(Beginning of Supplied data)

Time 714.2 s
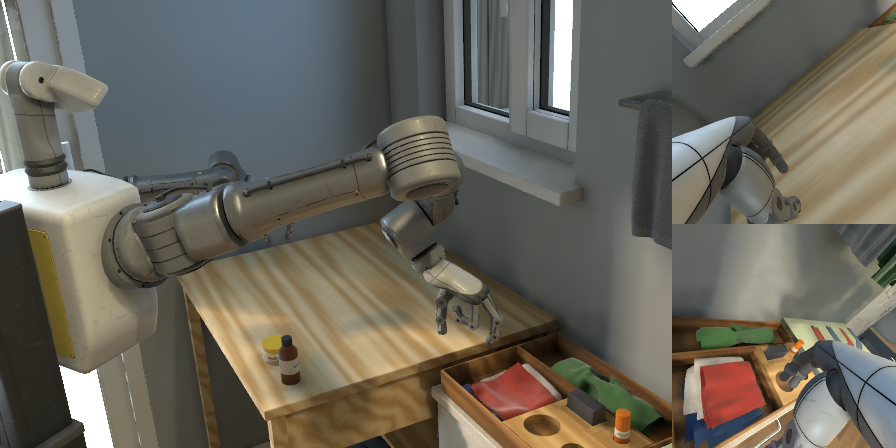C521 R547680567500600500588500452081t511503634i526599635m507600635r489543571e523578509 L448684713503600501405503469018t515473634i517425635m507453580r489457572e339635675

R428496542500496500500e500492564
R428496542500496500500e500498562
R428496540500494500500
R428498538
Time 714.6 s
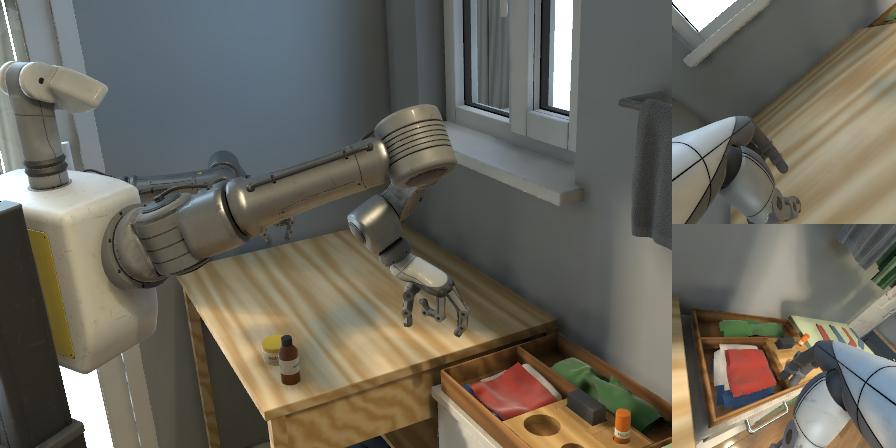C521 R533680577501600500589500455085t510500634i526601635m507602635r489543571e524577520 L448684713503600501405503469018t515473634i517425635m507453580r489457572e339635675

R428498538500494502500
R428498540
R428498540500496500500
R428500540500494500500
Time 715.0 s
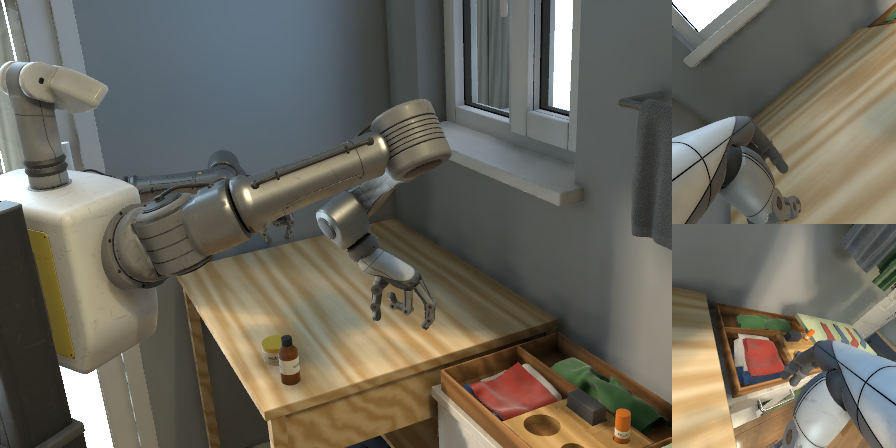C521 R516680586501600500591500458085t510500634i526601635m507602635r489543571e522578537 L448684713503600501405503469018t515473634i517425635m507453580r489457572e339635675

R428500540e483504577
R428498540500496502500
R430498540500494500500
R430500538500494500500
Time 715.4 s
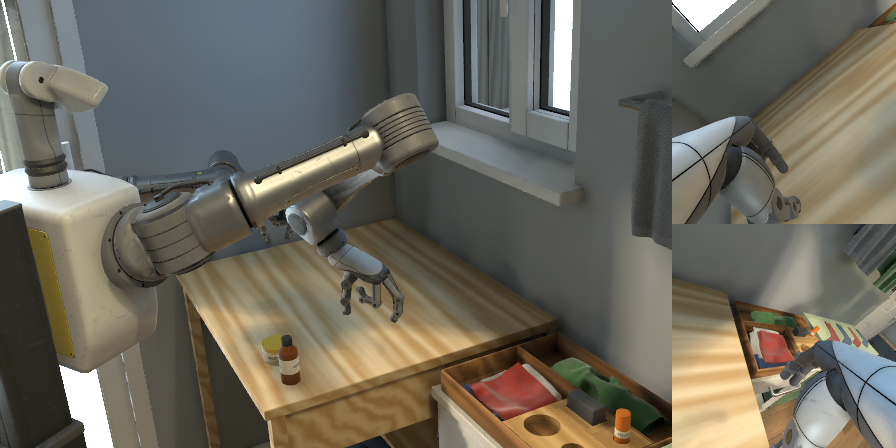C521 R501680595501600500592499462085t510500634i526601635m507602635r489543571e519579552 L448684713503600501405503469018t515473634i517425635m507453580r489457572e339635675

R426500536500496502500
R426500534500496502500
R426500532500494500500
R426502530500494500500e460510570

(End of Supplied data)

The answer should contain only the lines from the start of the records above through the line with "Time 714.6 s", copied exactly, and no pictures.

Time 714.2 s
C521 R547680567500600500588500452081t511503634i526599635m507600635r489543571e523578509 L448684713503600501405503469018t515473634i517425635m507453580r489457572e339635675

R428496542500496500500e500492564
R428496542500496500500e500498562
R428496540500494500500
R428498538
Time 714.6 s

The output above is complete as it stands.